Instructions for the Day

I don't normally post at 12:30 on a Saturday night, but I just came back from the movies, and you all need to do this right now:
  1. Go to moviefone.com or hollywood.com or whatever service you use to find movies and showtimes.
  2. Find the closest theatre showing An Inconvenient Truth.
  3. Figure out the next time you can attend a screening.
  4. Gather your spouse, your kids ages 10 and up, your coworkers, your students, your friends from church, your friends from your writing group . . . yep, pretty much everyone you know.
  5. All of you: Go see it.

I am 100% not kidding about this. It is the nonfiction Movie of the Year, fascinating, devastating, and energizing in equal measure.
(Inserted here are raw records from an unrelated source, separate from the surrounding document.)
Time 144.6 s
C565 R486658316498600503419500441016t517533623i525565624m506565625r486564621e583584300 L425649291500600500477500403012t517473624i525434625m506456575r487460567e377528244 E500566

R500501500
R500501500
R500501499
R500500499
It is sobering and scary in its demonstration of the causes of global warming and the consequences if we don't do something about it. It is moving in its depiction of Mr. Gore's personal odyssey, and political only because it has to be, because this is a problem that must be solved by whole countries as well as individuals, and we have the wrong stupid individuals leading this country right now. (It's almost physically painful to watch the documentary footage of Gore in Florida in 2000, conceding to that idiot . . . one of the great turning points in U.S. history, and we turned the absolute worst way possible.) (There's a hilarious and sadly true editorial about the morality of assassinating Bush in this month's Harper's -- thanks to Ben for pointing me to it.)
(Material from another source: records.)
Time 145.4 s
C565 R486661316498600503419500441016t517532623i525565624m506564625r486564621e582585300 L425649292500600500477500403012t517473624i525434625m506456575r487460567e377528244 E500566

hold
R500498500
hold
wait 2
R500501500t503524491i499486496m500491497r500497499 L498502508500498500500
In fact, this is the film Fahrenheit 9/11 ought to have been, except Michael Moore's ego, anger, and bombasticity got in the way of his making the cogent war-on-terrorism anti-Administration argument that Gore makes environmentally here. And while it's very much a one-man show, it convinced me both of Mr. Gore's deep apolitical passion for the subject -- he's been following global warming since he studied it in college -- and of his equally honest humility -- never does the film say that that college was Harvard, or allude to any of his accomplishments in office that aren't connected to climate change.

Finally, it's the only film I've seen in the last . . . I don't know how long, maybe ever, that will genuinely change my life. Not just my emotional or mental life, as great films like Head On or Before Sunset made me consider who I wanted to be and how I wanted to live; but my physical life, the day-to-day choices I make about transport and light bulbs and where I buy my groceries. Those are exactly the changes the film wants to make me make; its great success is that I want to make them too.

And I want you to make them too. So go see it, please. And let's get started.